The spectrum of blocked signal molecules determines the tumor response, and presumably also the substance-specific adverse effects (6). Thus, class-specific adverse effects have been described for these therapies. These also differ for the different substances, depending on the degree of inhibition of the different signal molecules. The most frequent adverse drug reactions with sunitinib and sorafenib are arterial hypertension, fatigue, skin changes, and gastrointestinal toxicity (4, 5). In particular, the rarer adverse drug reactions cannot be adequately recorded in licensing studies and must be critically observed in normal clinical practice. One such clinically relevant adverse drug reaction is hypothyroidism, which only becomes evident during routine use of these drugs and was not adequately recorded during the licensing study. The spontaneous recording system for drug adverse effects has been legally established in Germany since 1978 and includes adverse reactions which only occur in the course of clinical use, outside studies.

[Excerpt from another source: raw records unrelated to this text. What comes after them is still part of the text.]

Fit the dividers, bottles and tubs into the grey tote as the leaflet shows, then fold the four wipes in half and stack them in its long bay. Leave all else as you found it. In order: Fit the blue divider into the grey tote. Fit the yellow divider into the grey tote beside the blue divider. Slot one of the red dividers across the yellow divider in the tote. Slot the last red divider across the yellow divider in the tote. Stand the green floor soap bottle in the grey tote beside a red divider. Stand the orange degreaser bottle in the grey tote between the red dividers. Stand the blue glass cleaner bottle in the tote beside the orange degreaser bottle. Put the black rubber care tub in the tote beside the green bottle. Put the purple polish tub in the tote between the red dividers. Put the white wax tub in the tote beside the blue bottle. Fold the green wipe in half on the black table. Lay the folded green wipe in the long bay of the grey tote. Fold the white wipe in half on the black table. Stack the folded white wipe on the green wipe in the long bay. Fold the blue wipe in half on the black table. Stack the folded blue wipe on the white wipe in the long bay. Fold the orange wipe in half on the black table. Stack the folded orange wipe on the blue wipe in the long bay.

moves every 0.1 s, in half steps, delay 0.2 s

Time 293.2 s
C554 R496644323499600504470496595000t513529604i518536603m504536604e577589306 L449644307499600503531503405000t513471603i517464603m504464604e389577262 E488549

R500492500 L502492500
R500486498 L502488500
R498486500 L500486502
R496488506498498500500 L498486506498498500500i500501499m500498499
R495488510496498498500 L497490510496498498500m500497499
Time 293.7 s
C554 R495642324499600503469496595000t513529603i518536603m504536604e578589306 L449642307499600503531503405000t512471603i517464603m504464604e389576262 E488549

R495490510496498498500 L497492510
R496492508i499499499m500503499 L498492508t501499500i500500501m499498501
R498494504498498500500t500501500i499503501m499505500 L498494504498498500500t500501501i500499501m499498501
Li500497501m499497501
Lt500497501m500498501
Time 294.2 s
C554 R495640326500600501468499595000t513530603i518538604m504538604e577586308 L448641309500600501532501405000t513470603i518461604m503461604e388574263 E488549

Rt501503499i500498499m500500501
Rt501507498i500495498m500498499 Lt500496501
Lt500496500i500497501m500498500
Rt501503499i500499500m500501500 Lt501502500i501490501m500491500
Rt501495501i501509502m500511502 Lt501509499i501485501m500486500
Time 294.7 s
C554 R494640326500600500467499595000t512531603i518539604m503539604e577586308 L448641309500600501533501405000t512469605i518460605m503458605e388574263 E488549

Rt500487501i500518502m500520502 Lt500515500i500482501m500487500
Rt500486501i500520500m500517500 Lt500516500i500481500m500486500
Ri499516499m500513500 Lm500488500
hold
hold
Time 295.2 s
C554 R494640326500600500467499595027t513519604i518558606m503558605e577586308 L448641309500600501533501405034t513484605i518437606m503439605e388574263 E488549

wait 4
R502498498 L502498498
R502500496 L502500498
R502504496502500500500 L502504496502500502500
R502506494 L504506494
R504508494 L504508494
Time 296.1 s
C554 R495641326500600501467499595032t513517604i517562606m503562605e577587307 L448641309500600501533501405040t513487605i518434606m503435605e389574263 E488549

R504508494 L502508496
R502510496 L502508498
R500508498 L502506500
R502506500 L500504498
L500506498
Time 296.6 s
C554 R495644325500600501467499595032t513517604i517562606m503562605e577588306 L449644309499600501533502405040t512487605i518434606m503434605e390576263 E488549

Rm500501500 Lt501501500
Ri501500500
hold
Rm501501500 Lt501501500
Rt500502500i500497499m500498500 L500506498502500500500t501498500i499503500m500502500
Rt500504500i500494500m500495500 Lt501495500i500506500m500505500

This is a legal obligation for practicing doctors and makes a major contribution to drug safety within Germany.

As part of an expanded licensing program, the therapeutic safety of the TKIs was studied in ca. 7500 additional patients. Data from 3997 of a total of 5000 enrolled patients are available for evaluation of sunitinib. For sorafenib, data from all 2502 patients can be evaluated. Patients with advanced RCC could be included in these studies, including patients with CNS metastases and in poor general condition, who were excluded from prior studies. As both toxicity and efficacy were systematically recorded, the licensing study could be controlled on a much larger and less selected group of patients (7, 8). Both substances were administered orally, so that patients could be treated near their homes, without being constantly bound to a specialized center. Routine follow-up by the responsible specialists was normally performed every four to eight weeks. However, adverse drug reactions, such as arterial hypertension, often develop between the follow-up visits. Collaboration with the general practitioner is therefore absolutely essential, e.g., for optimal blood pressure control.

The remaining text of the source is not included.